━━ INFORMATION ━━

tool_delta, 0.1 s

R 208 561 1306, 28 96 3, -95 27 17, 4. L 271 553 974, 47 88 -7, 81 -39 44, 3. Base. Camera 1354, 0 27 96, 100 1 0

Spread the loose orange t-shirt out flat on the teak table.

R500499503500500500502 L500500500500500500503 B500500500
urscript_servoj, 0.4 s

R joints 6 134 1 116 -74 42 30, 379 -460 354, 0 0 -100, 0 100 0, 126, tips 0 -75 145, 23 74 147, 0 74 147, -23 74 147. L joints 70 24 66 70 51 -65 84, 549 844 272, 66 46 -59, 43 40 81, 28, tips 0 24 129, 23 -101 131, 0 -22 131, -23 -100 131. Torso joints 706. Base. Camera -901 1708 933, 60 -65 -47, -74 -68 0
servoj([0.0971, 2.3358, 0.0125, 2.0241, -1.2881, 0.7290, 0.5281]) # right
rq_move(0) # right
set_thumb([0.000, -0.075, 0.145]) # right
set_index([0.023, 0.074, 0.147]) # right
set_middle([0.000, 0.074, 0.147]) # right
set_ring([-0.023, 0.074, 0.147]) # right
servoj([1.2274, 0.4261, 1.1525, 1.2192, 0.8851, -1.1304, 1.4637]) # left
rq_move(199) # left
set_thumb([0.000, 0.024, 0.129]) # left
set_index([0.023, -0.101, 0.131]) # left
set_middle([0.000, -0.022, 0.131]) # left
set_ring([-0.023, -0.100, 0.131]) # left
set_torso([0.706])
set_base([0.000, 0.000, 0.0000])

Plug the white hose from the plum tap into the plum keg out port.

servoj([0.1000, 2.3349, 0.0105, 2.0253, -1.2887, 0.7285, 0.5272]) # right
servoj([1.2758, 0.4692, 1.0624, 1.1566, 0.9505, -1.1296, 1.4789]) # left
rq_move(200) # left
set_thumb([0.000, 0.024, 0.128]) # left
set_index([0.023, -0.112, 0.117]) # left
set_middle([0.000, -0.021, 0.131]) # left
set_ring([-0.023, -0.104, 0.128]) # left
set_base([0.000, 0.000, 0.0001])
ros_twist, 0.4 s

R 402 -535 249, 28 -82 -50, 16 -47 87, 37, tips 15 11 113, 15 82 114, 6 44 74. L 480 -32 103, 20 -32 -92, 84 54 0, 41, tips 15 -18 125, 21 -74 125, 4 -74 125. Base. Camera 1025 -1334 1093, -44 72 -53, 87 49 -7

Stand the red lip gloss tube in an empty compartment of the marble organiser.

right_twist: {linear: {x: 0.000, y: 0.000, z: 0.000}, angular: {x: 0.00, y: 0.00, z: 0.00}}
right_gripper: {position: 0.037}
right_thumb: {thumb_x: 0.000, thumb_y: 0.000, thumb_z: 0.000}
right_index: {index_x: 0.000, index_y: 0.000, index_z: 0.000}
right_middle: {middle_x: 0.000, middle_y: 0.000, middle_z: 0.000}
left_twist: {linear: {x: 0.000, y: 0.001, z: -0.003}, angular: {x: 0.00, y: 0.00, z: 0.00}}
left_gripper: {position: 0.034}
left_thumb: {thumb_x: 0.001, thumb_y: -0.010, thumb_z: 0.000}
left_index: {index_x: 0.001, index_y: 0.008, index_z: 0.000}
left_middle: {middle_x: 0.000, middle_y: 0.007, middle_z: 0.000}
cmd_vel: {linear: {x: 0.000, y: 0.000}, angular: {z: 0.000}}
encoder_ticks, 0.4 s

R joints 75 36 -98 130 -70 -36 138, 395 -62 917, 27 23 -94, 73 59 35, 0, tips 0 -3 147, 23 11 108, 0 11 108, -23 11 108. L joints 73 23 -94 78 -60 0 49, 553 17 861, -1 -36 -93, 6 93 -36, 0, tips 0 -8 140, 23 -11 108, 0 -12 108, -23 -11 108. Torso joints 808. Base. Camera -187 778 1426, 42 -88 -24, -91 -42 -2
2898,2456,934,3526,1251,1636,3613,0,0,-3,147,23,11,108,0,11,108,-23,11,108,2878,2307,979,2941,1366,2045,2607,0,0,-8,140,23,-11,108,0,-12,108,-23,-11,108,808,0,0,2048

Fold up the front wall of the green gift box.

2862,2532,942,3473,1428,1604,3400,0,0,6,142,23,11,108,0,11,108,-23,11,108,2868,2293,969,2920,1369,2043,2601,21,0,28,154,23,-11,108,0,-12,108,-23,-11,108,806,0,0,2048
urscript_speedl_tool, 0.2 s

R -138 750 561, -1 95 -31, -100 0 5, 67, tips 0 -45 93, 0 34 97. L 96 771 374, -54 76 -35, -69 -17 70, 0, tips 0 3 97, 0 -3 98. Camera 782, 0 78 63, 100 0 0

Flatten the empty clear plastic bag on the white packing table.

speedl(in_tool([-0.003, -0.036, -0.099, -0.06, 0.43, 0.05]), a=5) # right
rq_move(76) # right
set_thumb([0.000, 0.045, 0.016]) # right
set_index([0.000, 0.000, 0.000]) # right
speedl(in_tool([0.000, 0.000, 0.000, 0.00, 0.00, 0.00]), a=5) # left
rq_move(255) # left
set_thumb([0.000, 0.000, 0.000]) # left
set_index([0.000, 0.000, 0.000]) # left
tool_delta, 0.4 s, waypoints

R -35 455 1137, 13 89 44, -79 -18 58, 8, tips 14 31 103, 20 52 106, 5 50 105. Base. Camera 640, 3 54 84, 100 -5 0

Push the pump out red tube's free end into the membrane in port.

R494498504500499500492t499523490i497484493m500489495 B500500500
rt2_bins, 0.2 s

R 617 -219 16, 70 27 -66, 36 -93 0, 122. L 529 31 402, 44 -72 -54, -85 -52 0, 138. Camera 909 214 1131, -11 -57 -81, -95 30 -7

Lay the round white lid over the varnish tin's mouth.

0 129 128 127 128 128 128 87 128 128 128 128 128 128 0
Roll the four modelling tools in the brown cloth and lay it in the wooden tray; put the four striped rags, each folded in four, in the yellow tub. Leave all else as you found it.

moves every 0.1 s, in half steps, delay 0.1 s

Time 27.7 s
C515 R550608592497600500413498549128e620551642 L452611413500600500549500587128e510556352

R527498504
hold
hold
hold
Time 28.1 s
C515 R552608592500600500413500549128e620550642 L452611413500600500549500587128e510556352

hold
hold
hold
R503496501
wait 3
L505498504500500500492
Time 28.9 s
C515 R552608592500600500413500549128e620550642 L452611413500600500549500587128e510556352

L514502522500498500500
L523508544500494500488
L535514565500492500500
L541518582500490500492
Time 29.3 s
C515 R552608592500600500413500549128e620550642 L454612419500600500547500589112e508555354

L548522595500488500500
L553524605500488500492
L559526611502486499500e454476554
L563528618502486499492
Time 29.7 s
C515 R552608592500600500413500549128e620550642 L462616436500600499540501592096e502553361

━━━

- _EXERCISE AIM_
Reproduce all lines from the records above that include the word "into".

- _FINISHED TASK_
Plug the white hose from the plum tap into the plum keg out port.
Push the pump out red tube's free end into the membrane in port.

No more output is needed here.